A couple of weeks was ago we celebrated the 5th birthday for my two little Maltese, SweetPea and SnowPea. I always have a small cake for them and a couple of friends come over for food and fun. Of course, it is all about the guests of honor, but they let me share the spotlight with this award winning recipe.
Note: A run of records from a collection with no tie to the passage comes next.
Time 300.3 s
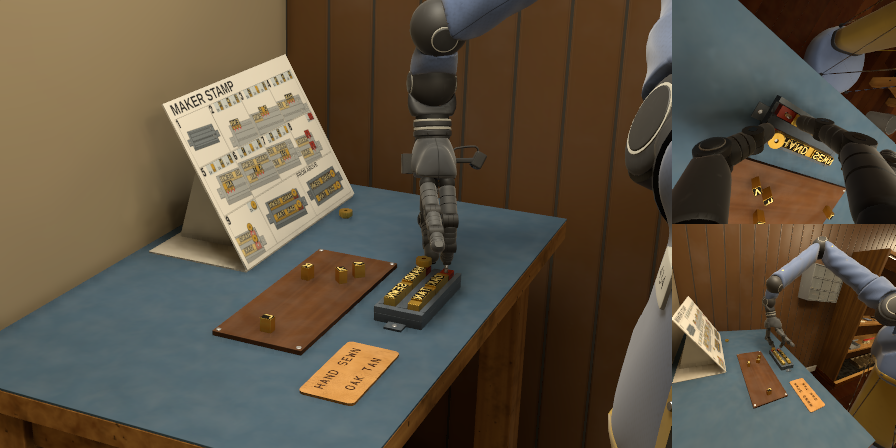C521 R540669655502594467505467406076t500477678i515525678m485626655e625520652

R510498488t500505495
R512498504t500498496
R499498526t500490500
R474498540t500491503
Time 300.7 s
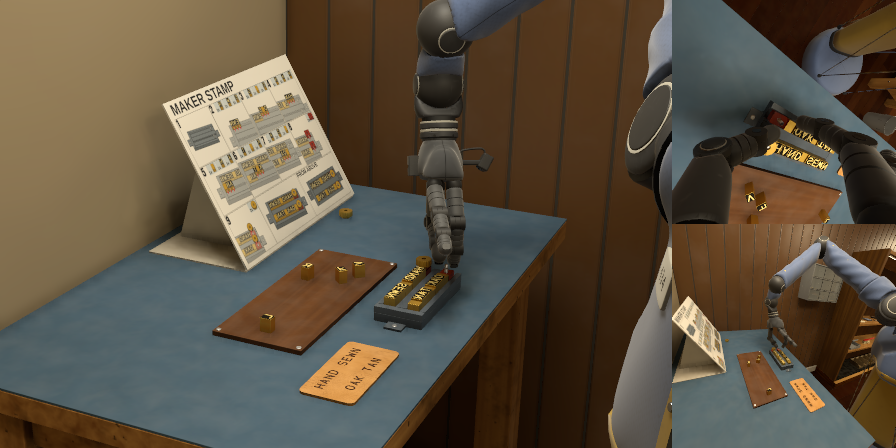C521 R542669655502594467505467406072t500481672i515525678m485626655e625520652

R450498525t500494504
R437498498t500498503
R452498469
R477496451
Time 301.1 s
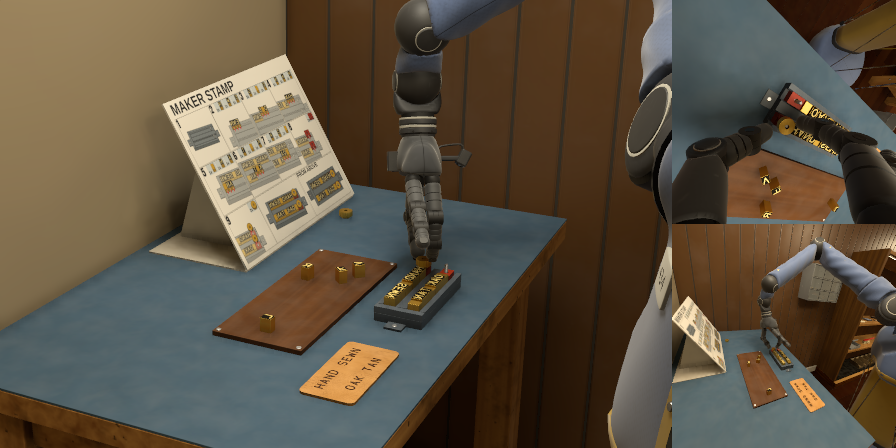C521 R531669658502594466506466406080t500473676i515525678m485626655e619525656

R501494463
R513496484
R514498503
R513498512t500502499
Pasta with Savory Sausage & Cream
1 Tablespoon olive oil
1/4 cup sun dried tomatoes in oil, drained and reserved
1 tablespoon oil from sun-dried tomatoes
1/2 Cup diced yellow onions
3 Medium cloves garlic, peeled and diced
1 pound sweet Italian Sausage
1/2 teaspoon crushed red pepper
28 ounces Italian-style plum tomatoes, drained and chopped
1 1/2 Cups whipping cream
1/2 teaspoon salt
8 ounces bow tie pasta
1/4 Cup minced fresh wide-leaf parsley or basil
1/2 cup pine nuts, toasted
Feta or Gorgonzola cheese
- Heat olive oil and reserved sun-dried tomato oil in a large skillet; mix in onions and garlic and cook until tender.
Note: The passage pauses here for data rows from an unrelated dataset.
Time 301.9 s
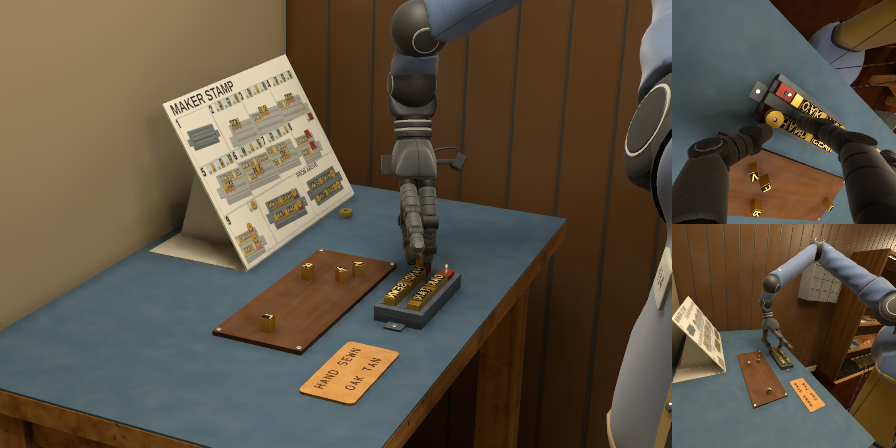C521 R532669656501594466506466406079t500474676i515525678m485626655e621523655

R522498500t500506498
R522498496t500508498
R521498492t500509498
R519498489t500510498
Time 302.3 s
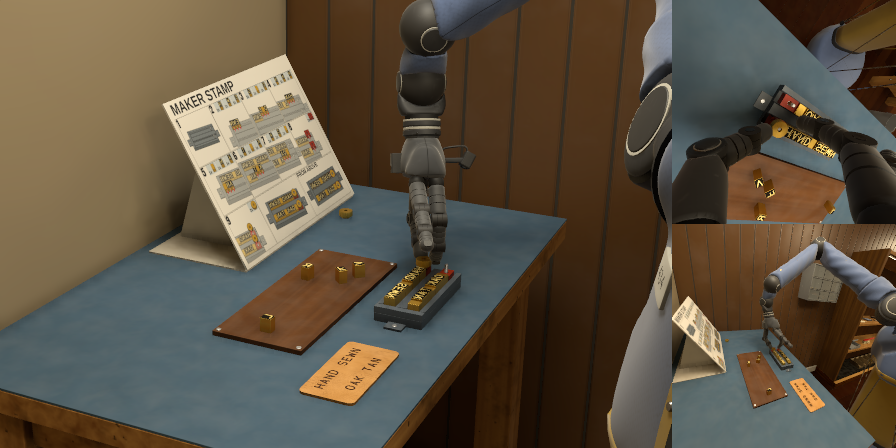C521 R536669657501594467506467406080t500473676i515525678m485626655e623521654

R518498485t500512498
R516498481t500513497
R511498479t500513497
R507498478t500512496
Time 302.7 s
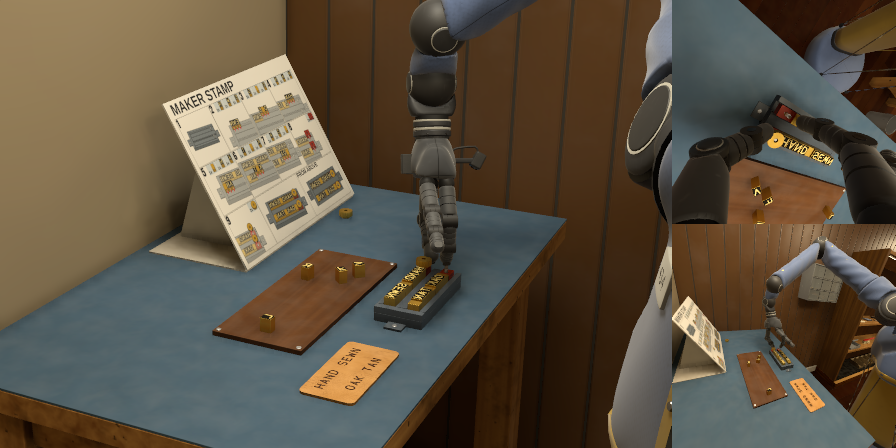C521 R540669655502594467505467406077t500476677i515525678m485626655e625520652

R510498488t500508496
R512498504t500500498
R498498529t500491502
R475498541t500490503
- Stir in sausage, sun dried tomatoes, and red pepper into olive and onion mixture.
- Cook for seven minutes, breaking up sausage until no longer pink.
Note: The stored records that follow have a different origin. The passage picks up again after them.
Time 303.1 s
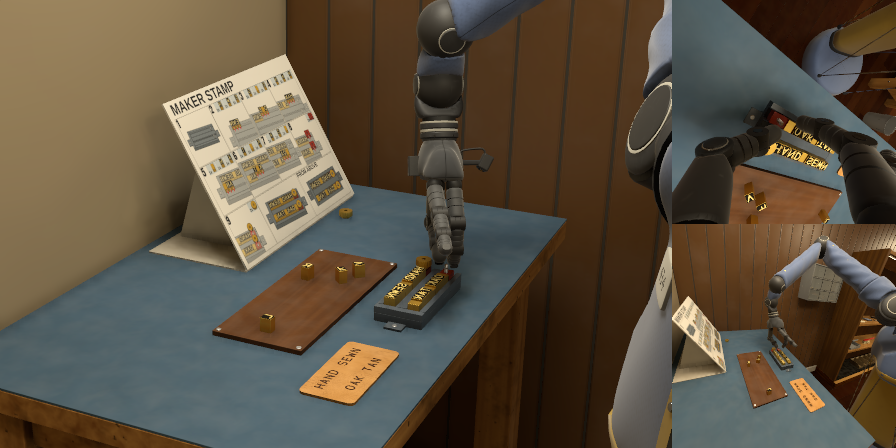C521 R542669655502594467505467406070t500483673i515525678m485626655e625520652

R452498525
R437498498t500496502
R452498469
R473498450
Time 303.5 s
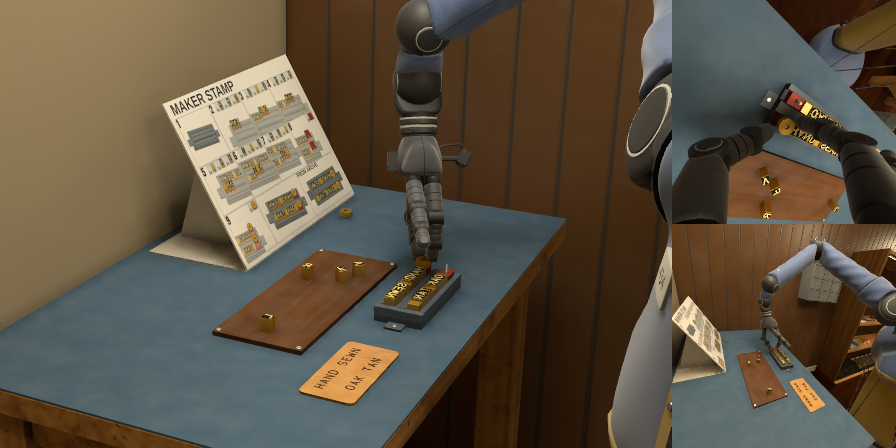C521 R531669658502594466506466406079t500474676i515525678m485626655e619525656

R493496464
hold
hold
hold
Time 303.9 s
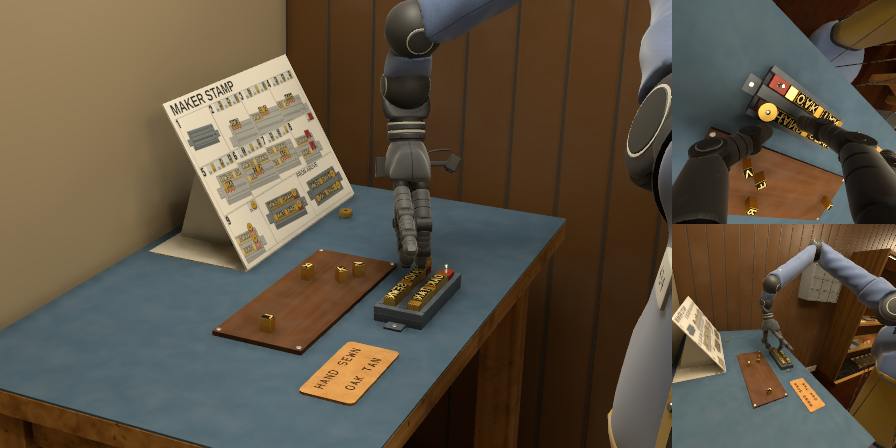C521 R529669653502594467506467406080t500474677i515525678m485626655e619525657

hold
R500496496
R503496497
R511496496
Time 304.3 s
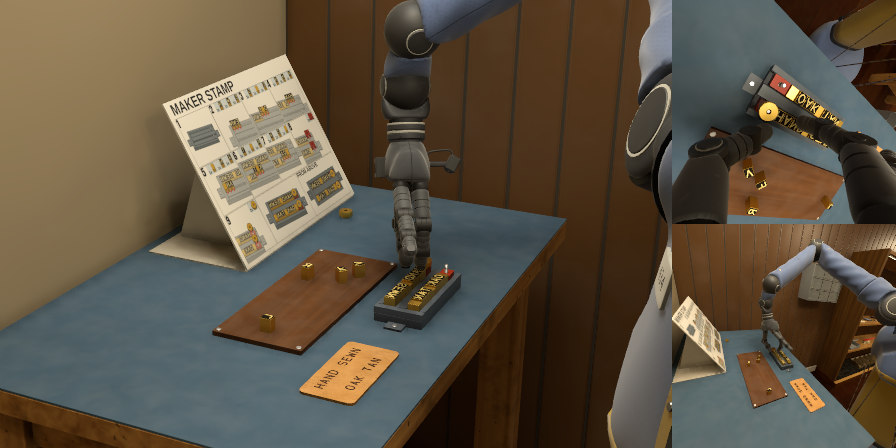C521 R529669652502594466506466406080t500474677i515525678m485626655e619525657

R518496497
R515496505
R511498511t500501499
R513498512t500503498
- Stir in tomatoes, whipping cream and salt.
- Lower heat and simmer until mixture thickens, approximately four minutes.
- Cook bowtie pasta in boiling water with salt, approximately 10 minutes or until al dente.
- Drain Water, stir bowtie pasta into sauce
- Stir in parsley or basil.
- Serve with toasted pine nuts and the cheese of your choice
Serves 4
Preparation Time: 30 minutes
Cooking Time: 20 minutes
To toast pine nuts, I put a sheet of parchment paper on a cookie sheet and spread the nuts on the paper, roast on 350 degrees for about 5 minutes or until they start to turn a light color.
I used Penne pasta which was just as good.